There is something great, unbridled even, within all of us. For me, I have learned to embrace everything – the good and the bad. The Goldfinch (by Donna Tartt) was an eye-opener for me, but not for the reasons most commonly expressed. It taught me that you can/could fuck up but still be an integral part of the human experience, and sometimes be a greater force for change than a “good” person.
May 30th, 2015 at 12:52 am
No other words but “thank you”.
May 30th, 2015 at 4:15 am
May 31st, 2015 at 1:24 am
Yes to this. Your honesty and vulnerability are super powers.
May 31st, 2015 at 6:01 pm
It’s weird to say ‘thank you’ as a reply to this post, but at the same time I can’t help feeling a sense of gratitude when reading such a thorough and insightful reflection. As many here, I love the work you do (sounds like sloppy phrasing, but I can’t seem to put it in any other way), and to be given the chance to know a bit more about the person whose music I so much admire gives me a strange feeling of excitement.

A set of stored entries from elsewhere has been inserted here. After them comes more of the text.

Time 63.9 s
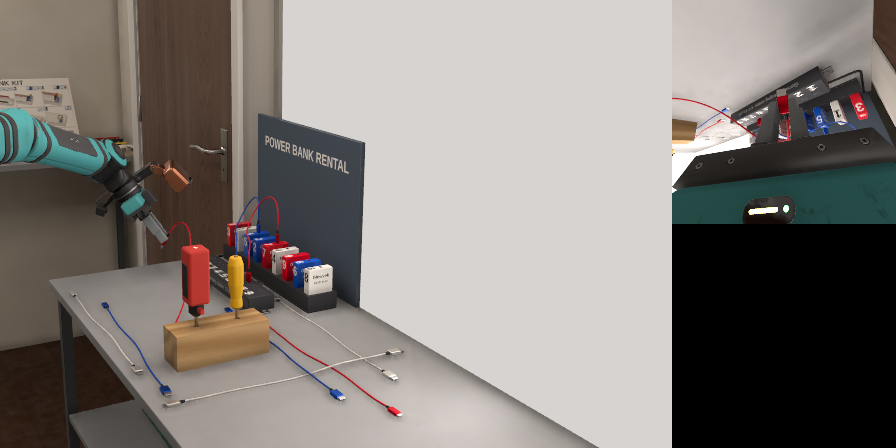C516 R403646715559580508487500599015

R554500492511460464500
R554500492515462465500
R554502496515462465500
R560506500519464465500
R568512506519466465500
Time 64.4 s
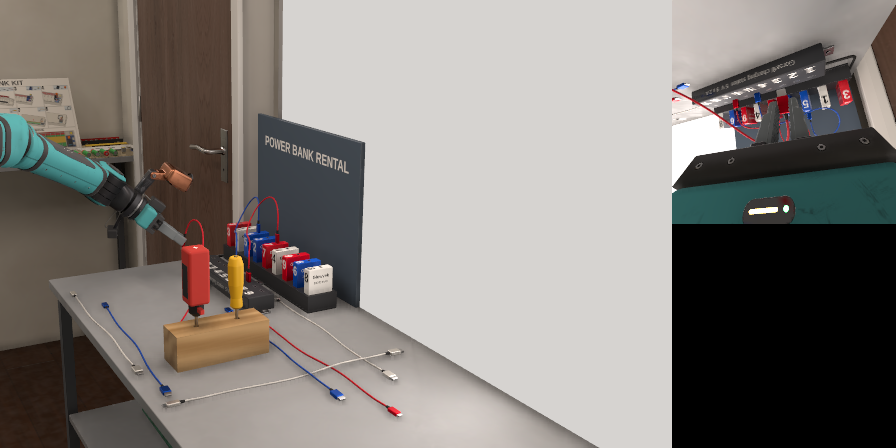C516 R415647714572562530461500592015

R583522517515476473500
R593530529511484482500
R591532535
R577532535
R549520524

Reading your post got me thinking about how much we demand of certain works in terms of giving an account of processes that involve being unwell, even the ones behind such works don’t realise how much being unwell affects them. Perhaps it’s unfair, on the ‘recieving end’, to make such demands, or to get angry at someone for not being able to meet your expectations of ‘authenticity’. Again: thank you thank your thank you.
June 1st, 2015 at 6:47 am
Thank you for this post. It takes much courage to look at oneself honestly, let alone speak of such truth. I wish for good health and wellness your way.
June 1st, 2015 at 2:43 pm
Hi Nico-What an incredible treat to read your blog. Your honesty and clarity discussing all these complex, personal issues is extraordinary.
There’s also a lot of other stuff here that is fresh, so well observed and very amusing! I’m still laughing at the vision of the statue of Maria Callas(perhaps wearing her Turandot pagoda headdress-so regal!-like in the famous picture) by that fig tree…in Skorpios, for sure.

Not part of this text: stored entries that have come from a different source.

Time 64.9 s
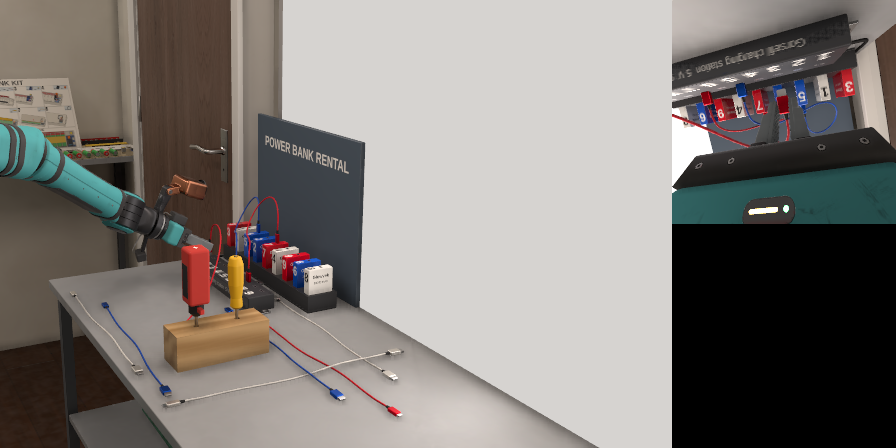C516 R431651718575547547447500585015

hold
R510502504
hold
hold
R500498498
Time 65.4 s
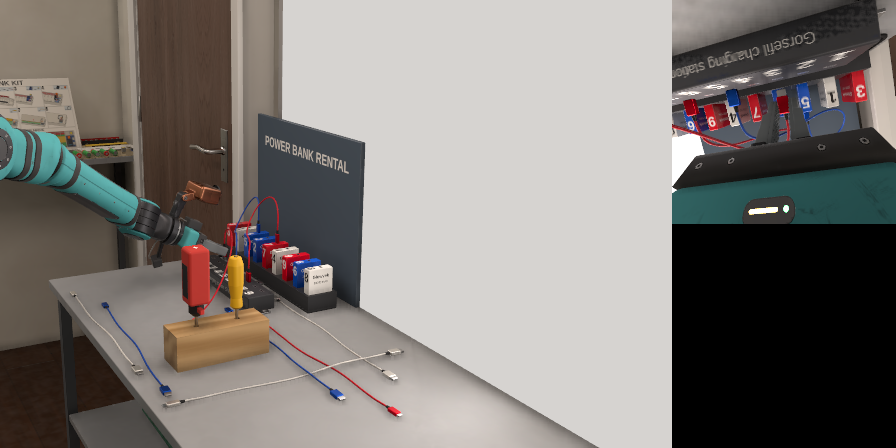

I loved the exquisite score for the Broadway production of The Glass Menagerie: it provided the emotional scaffolding for this delicate and melancholy play. Also, the dynamic score for The Reader( which really kept it moving), the very intriguing Two Boys and another movie score: Kill Your Darlings( what a curious bunch of 1940’s non -heterosexuals!).We know your mission is to compose music, but , please take time off to keep writing on this blog. Insights like yours don’t come our way frequently! THANKS.
June 11th, 2015 at 12:59 pm
I have an opposite story. Please please check your facts. I am an artist, musician, professor. I have Bipolar disorder. It is not a chemical imbalance. The APA is admitting that. I was on a bipolar medicine starting at the end of graduate school through 6 years as a professor. I had 3 blood clots that almost went undetected because I was so young and active and almost died at 29. I had a difficult time making any art, music, anything creative at all even reading after the medicine. It is toxic and dying is not worth the ‘relief.’ Please research ‘chemical imbalance.’ It could save your life.
June 11th, 2015 at 8:09 pm
I read with interest and compassion the account of your emotional journey towards wellness.
As to that place of serenity and stillness, have you heard of Prem Rawat?
All the best for your life and music.
June 20th, 2015 at 4:35 pm
You are a true soul mate to so many, me included. Thank you for this.